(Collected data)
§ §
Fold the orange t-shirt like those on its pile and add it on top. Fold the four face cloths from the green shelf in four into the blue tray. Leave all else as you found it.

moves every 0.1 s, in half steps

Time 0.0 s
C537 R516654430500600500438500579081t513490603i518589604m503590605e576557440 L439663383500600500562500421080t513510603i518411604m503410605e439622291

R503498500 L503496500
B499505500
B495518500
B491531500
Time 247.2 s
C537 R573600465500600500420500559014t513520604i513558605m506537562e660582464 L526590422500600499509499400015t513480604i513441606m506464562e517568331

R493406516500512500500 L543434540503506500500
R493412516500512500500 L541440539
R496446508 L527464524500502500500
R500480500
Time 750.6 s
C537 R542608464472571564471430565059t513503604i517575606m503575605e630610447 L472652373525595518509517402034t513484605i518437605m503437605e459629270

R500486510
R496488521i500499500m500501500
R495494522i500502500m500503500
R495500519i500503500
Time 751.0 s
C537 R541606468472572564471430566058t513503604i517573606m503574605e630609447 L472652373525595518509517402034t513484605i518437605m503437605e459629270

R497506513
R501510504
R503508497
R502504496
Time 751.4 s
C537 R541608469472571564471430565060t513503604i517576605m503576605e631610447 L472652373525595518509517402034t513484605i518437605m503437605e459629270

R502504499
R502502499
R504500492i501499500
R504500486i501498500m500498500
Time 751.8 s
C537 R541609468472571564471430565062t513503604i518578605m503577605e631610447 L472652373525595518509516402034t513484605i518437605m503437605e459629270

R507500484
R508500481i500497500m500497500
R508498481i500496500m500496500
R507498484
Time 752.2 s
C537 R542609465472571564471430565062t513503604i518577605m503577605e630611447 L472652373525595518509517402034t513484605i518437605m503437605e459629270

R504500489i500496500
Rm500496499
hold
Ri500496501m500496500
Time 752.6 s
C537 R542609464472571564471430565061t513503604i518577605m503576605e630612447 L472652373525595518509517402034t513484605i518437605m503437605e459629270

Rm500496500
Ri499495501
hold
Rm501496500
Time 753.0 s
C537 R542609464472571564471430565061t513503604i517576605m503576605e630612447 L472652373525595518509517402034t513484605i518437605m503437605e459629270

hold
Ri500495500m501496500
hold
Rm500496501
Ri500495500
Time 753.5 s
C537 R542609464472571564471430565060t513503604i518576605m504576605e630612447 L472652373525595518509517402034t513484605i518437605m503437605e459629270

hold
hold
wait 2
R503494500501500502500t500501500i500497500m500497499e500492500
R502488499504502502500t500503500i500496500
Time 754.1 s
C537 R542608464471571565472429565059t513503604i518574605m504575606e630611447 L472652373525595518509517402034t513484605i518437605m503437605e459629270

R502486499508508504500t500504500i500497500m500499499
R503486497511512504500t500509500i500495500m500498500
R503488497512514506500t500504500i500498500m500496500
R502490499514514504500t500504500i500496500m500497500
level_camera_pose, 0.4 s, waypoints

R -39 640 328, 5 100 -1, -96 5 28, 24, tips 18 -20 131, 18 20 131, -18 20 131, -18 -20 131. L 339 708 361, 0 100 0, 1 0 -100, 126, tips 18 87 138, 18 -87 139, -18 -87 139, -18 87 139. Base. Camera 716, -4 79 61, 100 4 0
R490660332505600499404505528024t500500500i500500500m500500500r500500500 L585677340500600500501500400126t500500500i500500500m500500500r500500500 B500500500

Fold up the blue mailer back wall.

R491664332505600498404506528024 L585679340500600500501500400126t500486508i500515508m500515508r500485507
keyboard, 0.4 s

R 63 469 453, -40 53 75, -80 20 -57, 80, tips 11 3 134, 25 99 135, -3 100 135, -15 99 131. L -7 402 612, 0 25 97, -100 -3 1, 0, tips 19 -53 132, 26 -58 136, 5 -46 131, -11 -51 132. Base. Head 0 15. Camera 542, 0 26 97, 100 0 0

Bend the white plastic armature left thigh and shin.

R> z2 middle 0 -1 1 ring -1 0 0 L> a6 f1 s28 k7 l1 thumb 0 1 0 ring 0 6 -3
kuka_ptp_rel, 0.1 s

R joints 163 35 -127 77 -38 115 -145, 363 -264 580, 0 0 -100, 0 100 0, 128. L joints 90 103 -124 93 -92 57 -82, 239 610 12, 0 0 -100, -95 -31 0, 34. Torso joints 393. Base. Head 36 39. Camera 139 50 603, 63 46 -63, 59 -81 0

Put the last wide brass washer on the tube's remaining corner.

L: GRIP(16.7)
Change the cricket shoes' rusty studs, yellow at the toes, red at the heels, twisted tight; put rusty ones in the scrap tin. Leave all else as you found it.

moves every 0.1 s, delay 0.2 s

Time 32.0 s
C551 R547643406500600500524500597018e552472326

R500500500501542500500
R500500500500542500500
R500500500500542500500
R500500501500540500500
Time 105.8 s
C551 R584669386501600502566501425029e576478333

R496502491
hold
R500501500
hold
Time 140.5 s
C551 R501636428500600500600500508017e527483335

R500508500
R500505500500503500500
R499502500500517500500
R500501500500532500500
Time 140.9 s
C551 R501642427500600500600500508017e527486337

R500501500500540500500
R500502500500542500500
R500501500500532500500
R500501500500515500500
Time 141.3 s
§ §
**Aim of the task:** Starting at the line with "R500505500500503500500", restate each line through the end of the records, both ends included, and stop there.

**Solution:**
R500505500500503500500
R499502500500517500500
R500501500500532500500
Time 140.9 s
C551 R501642427500600500600500508017e527486337

R500501500500540500500
R500502500500542500500
R500501500500532500500
R500501500500515500500
Time 141.3 s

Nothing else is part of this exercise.